The Wilcoxon signed-rank test statistic is defined as $T = \mbox{min}(T^{+}, T^{-})$. Since we have assumed no ties, $T^{-} = n(n+1)/2 - T^{+}$. Clearly, the variance of $T$ equals the variance of $T^{+}$ since $T^{-}$ is the difference of $T^{+}$ and a constant. The expectation of $T$ can also be shown to equal the expectation of $T^{+}$ under the null hypothesis.
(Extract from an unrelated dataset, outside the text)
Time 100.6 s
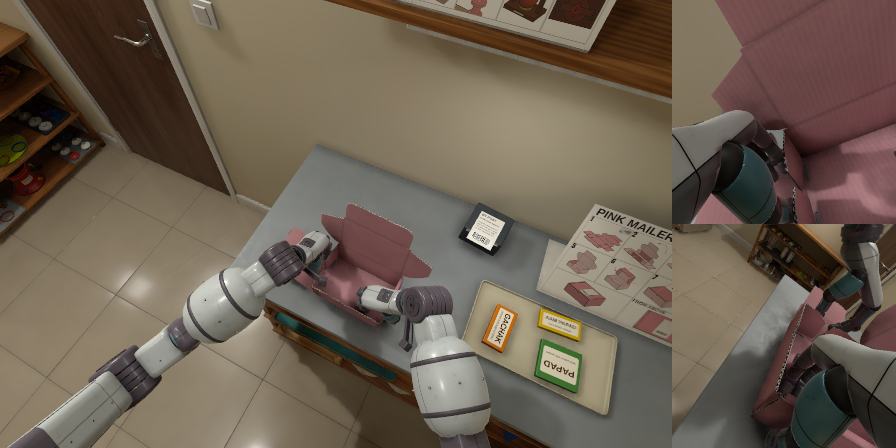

For these types of problems, assumptions about the test statistic under the null hypothesis are not as illuminating as writing the test statistic as a function of random variables. Since the two populations are identical under the null hypothesis and no ties are allowed, we can treat the ranks $R_1, \cdots, R_n$ as known, but the signs of $Z_1, \cdots, Z_n$ as unknown. Let $\psi_i = \mbox{I} \left[Z_i > 0\right]$, where $\mbox{I} \left[\cdot \right]$ denotes the indicator function. Then we may write $T^{+} = \sum_{i=1}^n R_i \psi_i$. Under the null hypothesis, $\psi_i \sim Bernoulli(.5)$. Hence, \begin{eqnarray*} \mbox{E} \left[T^{+}\right] &=& \mbox{E} \left[\sum_{i=1}^n R_i \psi_i\right] \\ &=& \sum_{i=1}^n R_i \mbox{E} \left[\psi_i\right] \\ &=& \frac{1}{2} \sum_{i=1}^n i \\ &=& \frac{n(n+1)}{4}. \end{eqnarray*} Likewise, the variance of $T^{+}$ is \begin{eqnarray*} \mbox{Var} \left[T^{+}\right] &=& \mbox{Var} \left[\sum_{i=1}^n R_i \psi_i\right] \\ &=& \sum_{i=1}^n R_i^2 \mbox{Var} \left[\psi_i\right] \\ &=& \frac{1}{4}\sum_{i=1}^n i^2 \\ &=& \frac{n(n+1)(2n+1)}{24}. \end{eqnarray*}

Now your reasoning about the second raw moment of $T$, equivalently $T^{+}$, is incorrect. Perhaps another could comment on where you went amiss with your reasoning, but as I have stated it is important to write your test statistic as a function of random variables to avoid such mistakes. The correct derivation of the second moment is as follows \begin{eqnarray*} \mbox{E} \left[\left(T^{+}\right)^2\right] &=& \mbox{E} \left[\left(\sum_{i=1}^n R_i \psi_i\right)^2\right] \\ &=& \sum_{i=1}^n R_i^2 \mbox{E}\left[\psi_i^2\right] + \sum_{i=1}^n \sum_{\substack{j=1 \\ j \ne i}}^n R_i R_j \mbox{E} \left[\psi_i \psi_j \right] \\ &=& \frac{1}{2}\sum_{i=1}^n i^2 + \frac{1}{4} \sum_{i=1}^n \sum_{\substack{j=1 \\ j \ne i}}^n ij \\ &=& \frac{1}{2}\sum_{i=1}^n i^2 + \frac{1}{4} \sum_{i=1}^n i \left[\frac{n(n+1)}{2} - i\right] \\ &=& \frac{n(n+1)(2n+1)}{12} + \frac{n^2(n+1)^2}{16} - \frac{n(n+1)(2n+1)}{24} \\ &=& \frac{n(n+1)(n+2)(3n+1)}{48}. \end{eqnarray*}

Related Solutions

Solved – Error in scipy Wilcoxon signed-rank test

First, wilcoxon test in scipy.stats does NOT use $W$ as the test statics, it instead uses $T$ as defined in Siegel's popular book: Non-parametric statistics for the behavioral sciences. And yes, as @whuber correctly pointed out, once you know $T$ and sample size, $W$ is also defined (@whuber, strictly speaking, not quite, one also need to know how 0 differences are handled).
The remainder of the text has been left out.